The authors declare no competing financial interests.

Integrated supplementary information

Supplementary Figure 1 Targeting of basal forebrain.

(a) Schematic drawing showing stereotaxic coordinates used for targeting basal forebrain (nucleus basalis). Brain outlines adapted from ref. 50. The black square indicates approximate region shown in (b)–(d). (b) Low-magnification image showing an example of cannula lesion for a ChAT-ChR2-EYFP mouse (dashed circle) in a horizontal slice. Approximate borders of basal forebrain (nucleus basalis) and globus pallidus are outlined in white. (c) Example of a lesion for a ChAT-ARCH-GFP mouse, conventions as in (b). (d) Fiber locations relative to nucleus basalis and globus pallidus borders for 20 basal forebrain activation experiments and 10 inactivation experiments in which histology was performed after behavioral or physiology experiments. In 3 of the behavioral experiments, the fiber location was > 500 μm from the nucleus basalis border (not shown), but they were included in the experimental group in the behavioral analysis. Circles with dashed black outlines correspond to examples in (b) and (c). BF: basal forebrain, NB: nucleus basalis, GP: globus pallidus.

Supplementary Figure 2 V1-projecting cholinergic cells in the basal forebrain.

(a) Schematic coronal slice (adapted from ref. 50) with black square indicating approximate region shown in (b). (b) Low-magnification image of a ChAT-tdTomato mouse injected with the retrograde tracer CTB-488 in V1. We found V1-projecting cholinergic neurons throughout the basal forebrain, including nucleus basalis (NB), substantia innominata (SI), the horizontal limb of the diagonal band of Broca (HDB), and the magnocellular pre-optic nucleus (MCPO). These cells were found from bregma 0 to -0.8 mm in the rostrocaudal axis, 0.8 to 2 mm lateral to bregma, and 4 to 5.5 mm below the cortical surface. (c) Higher magnification images (outlined with white dashed squares in (b) showing co-localization of CTB-filled neurons (green) and ChAT neurons (red) in the NB (top) and HDB/MCPO (bottom) regions. Arrowheads indicate cells with ChAT/CTB-488 overlap. (d) Cholinergic fibers expressing EYFP in V1.

Supplementary Figure 3 Optogenetic activation of basal forebrain cholinergic neurons interacts with ongoing behavioral state.

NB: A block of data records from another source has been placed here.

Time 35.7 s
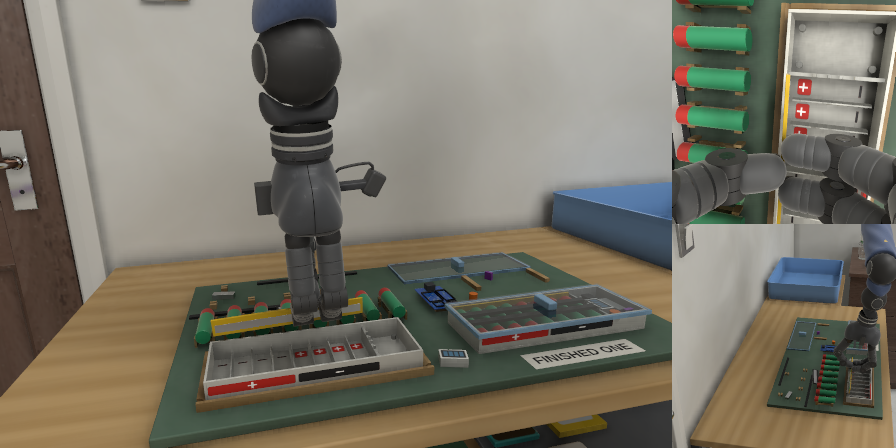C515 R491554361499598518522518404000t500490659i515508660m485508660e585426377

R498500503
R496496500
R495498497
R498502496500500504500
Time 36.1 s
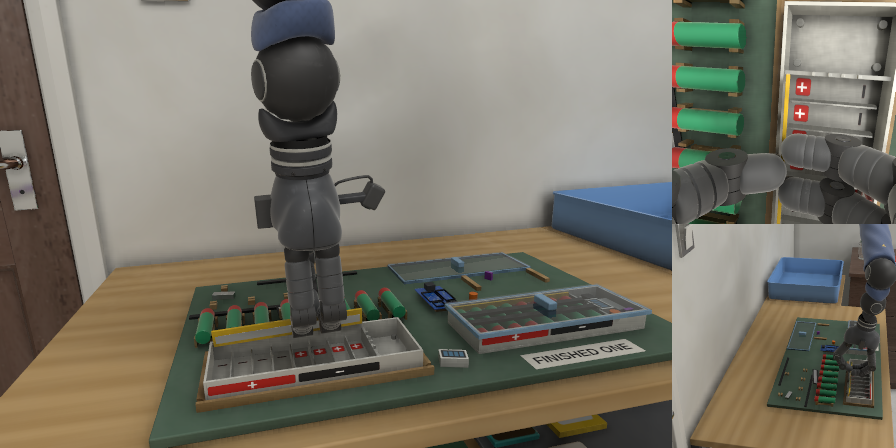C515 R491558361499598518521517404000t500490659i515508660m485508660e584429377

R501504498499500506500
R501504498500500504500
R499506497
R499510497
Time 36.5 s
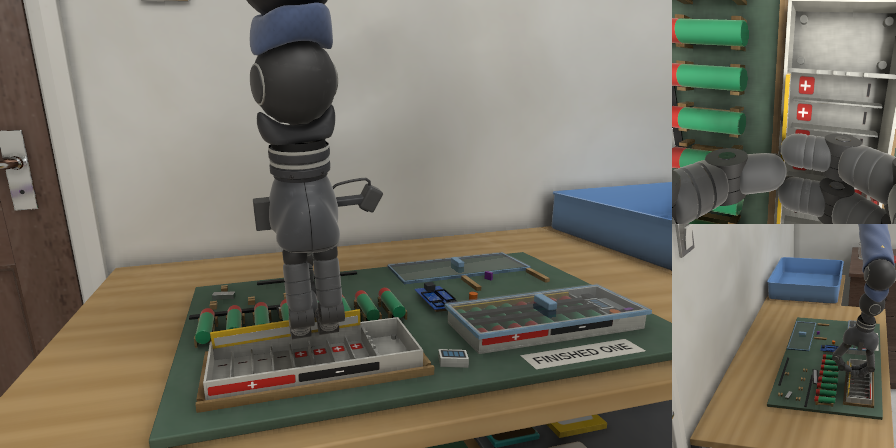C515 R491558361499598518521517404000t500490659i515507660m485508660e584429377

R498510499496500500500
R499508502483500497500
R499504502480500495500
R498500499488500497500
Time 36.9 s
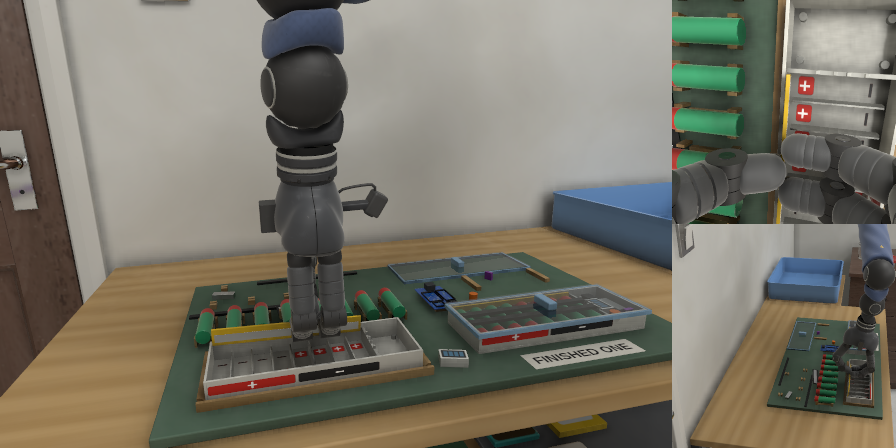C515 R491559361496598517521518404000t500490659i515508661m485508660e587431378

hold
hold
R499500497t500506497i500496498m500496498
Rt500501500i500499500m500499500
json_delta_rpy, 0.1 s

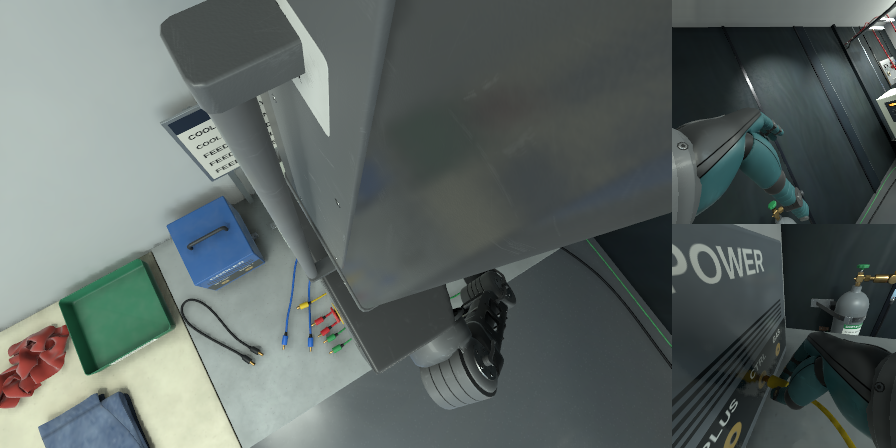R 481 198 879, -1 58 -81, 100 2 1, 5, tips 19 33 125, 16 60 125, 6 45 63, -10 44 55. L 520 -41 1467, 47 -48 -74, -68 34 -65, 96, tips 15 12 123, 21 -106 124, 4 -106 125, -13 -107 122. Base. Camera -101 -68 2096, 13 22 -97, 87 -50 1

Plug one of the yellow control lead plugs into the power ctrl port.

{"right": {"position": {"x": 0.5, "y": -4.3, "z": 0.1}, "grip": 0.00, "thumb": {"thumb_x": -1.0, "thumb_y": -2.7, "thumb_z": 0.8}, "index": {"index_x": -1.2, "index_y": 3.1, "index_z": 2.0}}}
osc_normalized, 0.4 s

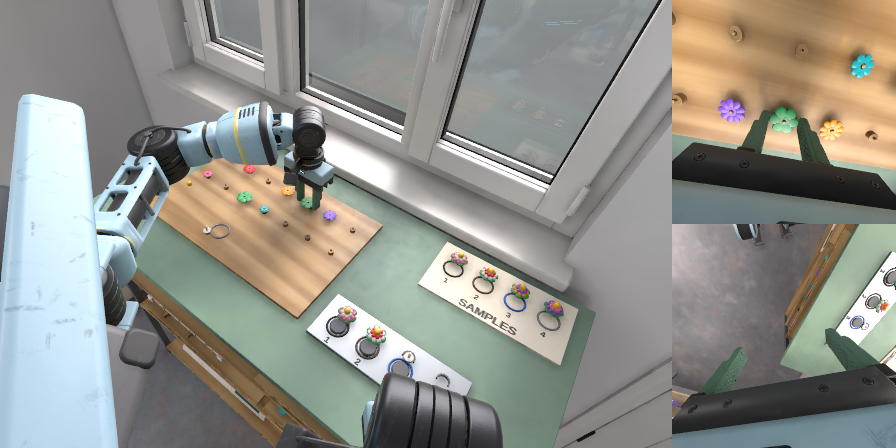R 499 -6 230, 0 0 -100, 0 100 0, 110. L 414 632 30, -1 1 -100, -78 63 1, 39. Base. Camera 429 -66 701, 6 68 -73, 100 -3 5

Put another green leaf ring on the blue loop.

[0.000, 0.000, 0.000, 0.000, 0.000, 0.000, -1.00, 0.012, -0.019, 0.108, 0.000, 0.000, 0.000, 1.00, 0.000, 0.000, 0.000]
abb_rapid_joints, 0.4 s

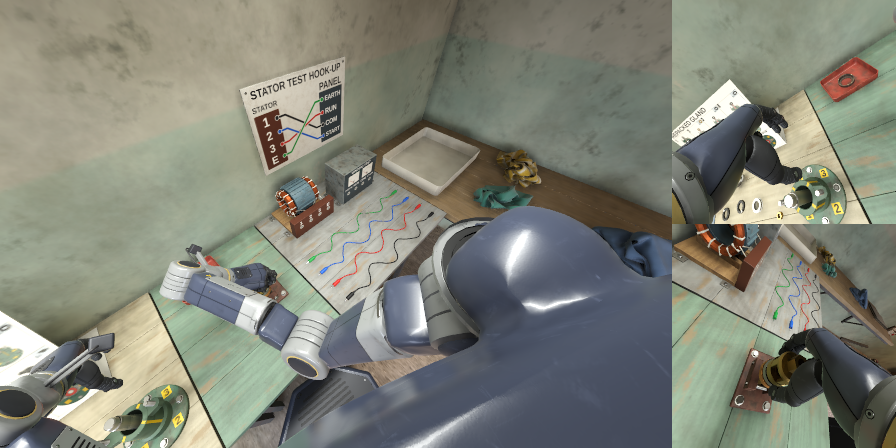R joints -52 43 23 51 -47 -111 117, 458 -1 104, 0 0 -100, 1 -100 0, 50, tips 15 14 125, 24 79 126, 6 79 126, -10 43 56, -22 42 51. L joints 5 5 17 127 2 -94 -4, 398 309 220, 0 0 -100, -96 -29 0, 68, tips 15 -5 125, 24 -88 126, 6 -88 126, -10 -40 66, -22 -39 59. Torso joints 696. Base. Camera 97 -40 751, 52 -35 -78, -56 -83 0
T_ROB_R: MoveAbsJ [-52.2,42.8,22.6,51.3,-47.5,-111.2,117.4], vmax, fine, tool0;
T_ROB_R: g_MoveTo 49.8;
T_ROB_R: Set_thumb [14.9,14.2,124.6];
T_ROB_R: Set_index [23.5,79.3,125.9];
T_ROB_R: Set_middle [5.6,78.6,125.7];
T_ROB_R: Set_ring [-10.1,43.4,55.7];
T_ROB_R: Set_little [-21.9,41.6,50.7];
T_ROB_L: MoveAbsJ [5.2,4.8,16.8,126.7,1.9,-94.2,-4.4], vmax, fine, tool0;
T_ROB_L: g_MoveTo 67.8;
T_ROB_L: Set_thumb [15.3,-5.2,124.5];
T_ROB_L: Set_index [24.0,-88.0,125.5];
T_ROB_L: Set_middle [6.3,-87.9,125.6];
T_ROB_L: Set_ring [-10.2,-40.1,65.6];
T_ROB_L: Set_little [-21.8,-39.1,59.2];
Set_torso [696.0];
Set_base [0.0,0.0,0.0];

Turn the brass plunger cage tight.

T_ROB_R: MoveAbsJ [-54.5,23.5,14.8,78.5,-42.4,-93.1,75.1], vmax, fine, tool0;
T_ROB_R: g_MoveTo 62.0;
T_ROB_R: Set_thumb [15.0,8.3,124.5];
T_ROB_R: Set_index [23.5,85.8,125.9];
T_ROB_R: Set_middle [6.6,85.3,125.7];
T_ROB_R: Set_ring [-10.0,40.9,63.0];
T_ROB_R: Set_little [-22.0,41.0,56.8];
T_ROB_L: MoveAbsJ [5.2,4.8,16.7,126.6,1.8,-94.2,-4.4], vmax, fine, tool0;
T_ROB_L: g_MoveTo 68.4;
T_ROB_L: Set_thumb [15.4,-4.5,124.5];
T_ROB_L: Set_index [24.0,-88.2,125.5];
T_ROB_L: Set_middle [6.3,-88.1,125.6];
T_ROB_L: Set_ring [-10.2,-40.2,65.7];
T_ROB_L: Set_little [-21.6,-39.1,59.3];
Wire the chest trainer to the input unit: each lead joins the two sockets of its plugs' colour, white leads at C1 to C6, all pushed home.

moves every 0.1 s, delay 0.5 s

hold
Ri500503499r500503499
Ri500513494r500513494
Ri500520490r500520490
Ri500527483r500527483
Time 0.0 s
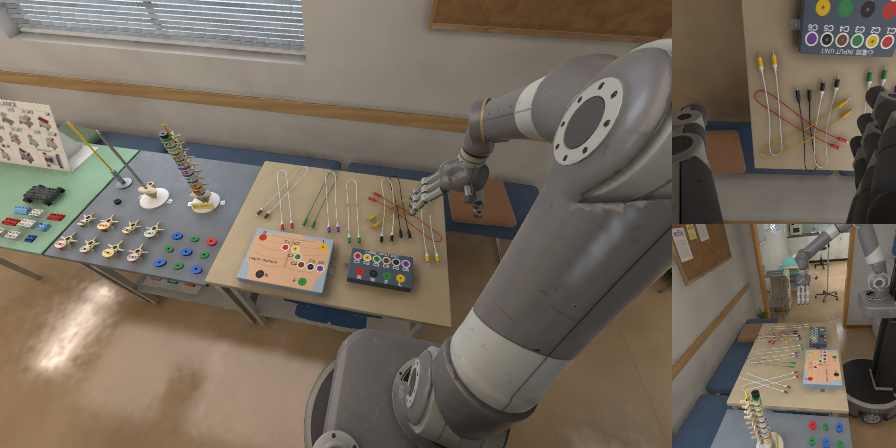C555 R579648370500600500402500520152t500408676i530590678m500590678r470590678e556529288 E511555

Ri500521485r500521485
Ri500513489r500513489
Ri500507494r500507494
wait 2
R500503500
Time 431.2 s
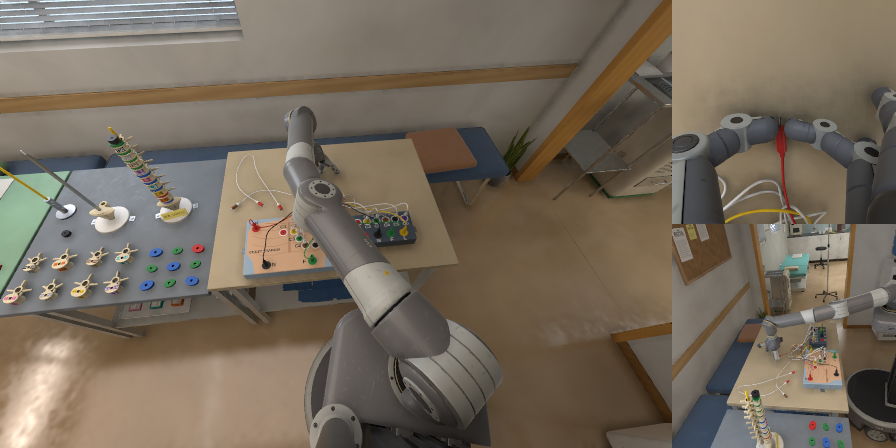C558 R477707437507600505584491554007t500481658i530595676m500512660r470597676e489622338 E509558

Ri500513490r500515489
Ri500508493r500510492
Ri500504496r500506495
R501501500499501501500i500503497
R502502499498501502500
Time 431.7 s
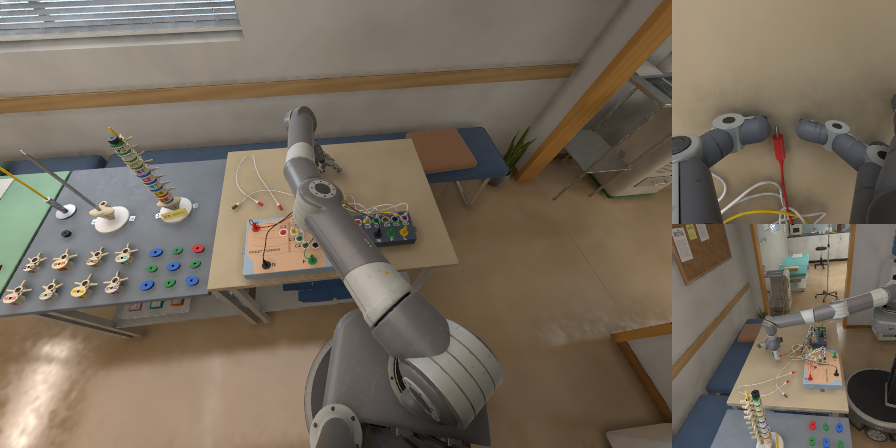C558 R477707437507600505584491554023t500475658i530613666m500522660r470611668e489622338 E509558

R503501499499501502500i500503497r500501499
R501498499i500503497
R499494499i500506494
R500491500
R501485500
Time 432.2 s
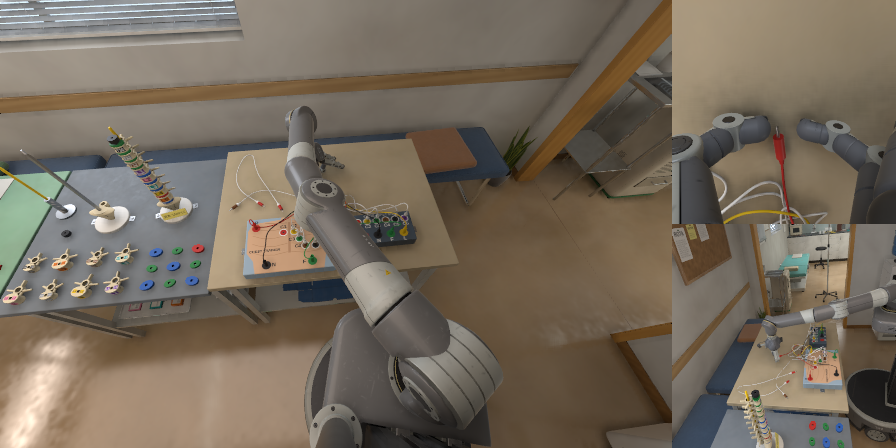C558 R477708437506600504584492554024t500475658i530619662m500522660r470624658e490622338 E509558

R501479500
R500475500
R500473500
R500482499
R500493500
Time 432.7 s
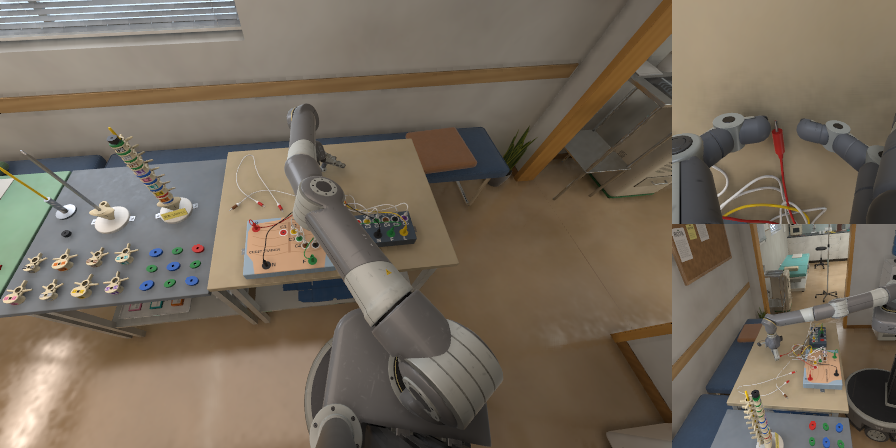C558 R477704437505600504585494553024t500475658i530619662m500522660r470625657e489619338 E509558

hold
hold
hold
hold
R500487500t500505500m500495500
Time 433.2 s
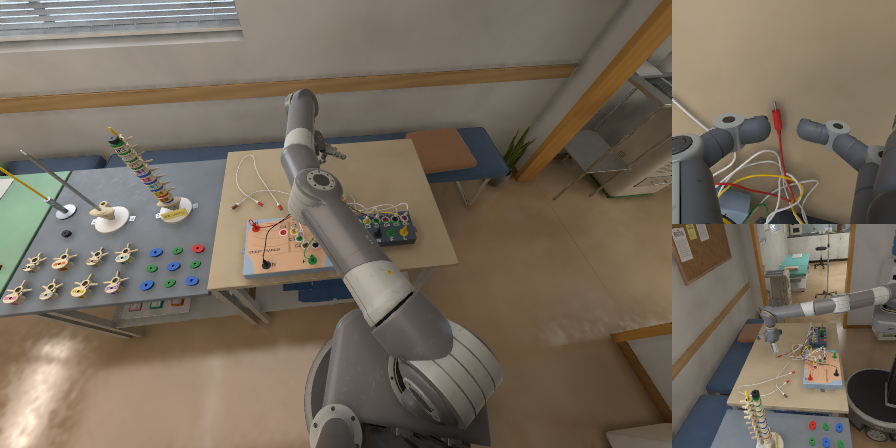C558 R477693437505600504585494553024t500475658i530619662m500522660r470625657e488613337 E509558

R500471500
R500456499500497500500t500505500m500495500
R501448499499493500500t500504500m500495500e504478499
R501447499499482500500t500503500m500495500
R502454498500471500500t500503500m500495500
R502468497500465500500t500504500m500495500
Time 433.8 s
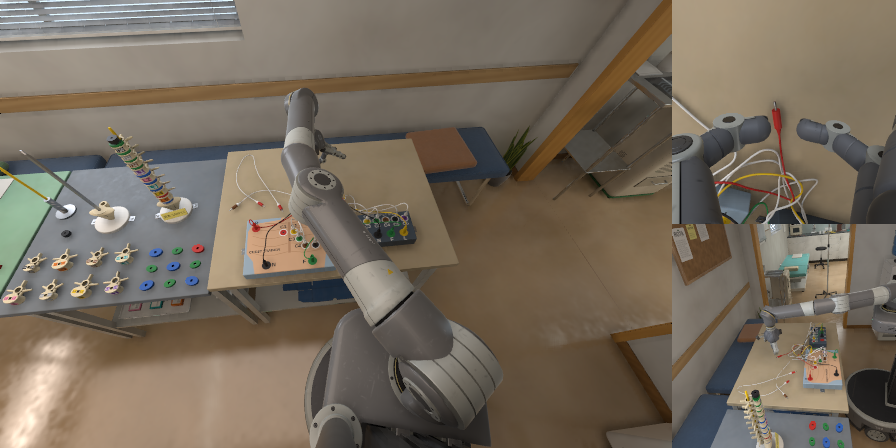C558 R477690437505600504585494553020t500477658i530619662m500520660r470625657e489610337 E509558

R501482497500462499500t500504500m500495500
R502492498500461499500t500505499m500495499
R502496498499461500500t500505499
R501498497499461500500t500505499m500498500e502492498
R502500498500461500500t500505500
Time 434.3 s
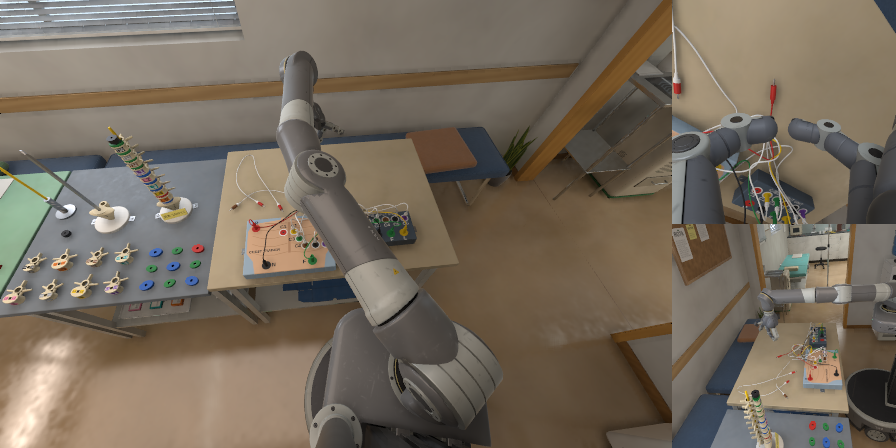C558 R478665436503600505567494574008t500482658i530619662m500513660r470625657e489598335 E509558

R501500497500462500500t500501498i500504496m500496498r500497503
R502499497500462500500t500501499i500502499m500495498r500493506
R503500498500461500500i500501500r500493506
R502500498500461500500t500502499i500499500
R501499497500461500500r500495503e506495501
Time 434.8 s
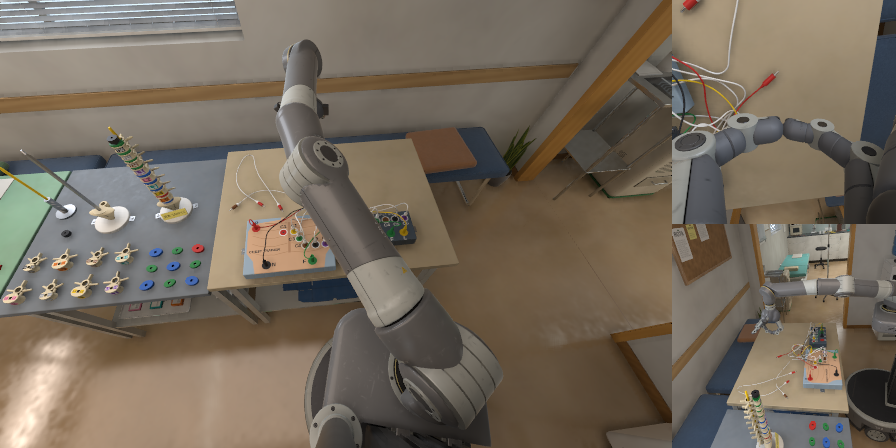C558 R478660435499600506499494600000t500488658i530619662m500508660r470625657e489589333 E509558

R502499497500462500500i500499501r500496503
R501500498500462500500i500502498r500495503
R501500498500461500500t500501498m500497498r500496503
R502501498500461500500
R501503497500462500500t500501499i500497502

(a) Example LFP (black) and running speed (gray) traces showing the effect of basal forebrain activation (blue bar) for representative “no run” (black) and “run” (orange) trials. Run trials were defined as the ones in which the mean speed over the 5-s window immediately preceding laser stimulation exceeded 10% of the animal's maximum speed (although the results are not sensitive to variations of this criterion). (b) LFP spectra averaged from 14 experiments with corresponding running speed averages. Blue bar: laser stimulation. Power at each frequency was normalized by baseline and color-coded (scale bar on the right). (c) Population summary of laser-induced LFP power change. Each gray circle represents the median of one experiment, black and orange circles indicate average across experiments. In “no run” trials laser stimulation caused an eight-fold reduction of low-frequency power (t(13) = −4.83, P = 3.3 × 10−4, paired t test, n = 14 mice) and no significant change at high frequencies (t(13)= −0.89, P = 0.39). In the “run” trials, laser also caused a significant reduction of low-frequency power (t(13) = −3.21, P = 0.007), although with a smaller magnitude (1.5-fold) than that in the “no run” trials (t(13) = 2.47, P = 0.03, t test). In the “run” trials laser increased the power in the high-frequency range by a factor of 20 (t(13) = 4.33, P = 9.8 × 10-4, paired t test), which is significantly different from the “no run” trials (t(13) = 4.37, P = 9.2 × 10−4). (d) Basal forebrain cholinergic activation did not change running speed (W(13) = 32, P = 0.62, Wilcoxon signed rank test). Solid line is average and shaded area indicates ± s.e.m. (n = 14 mice). Blue bar indicates laser on period. * P < 0.05, ** P < 0.01, *** P < 0.001, n.s.: not significant, BF: basal forebrain.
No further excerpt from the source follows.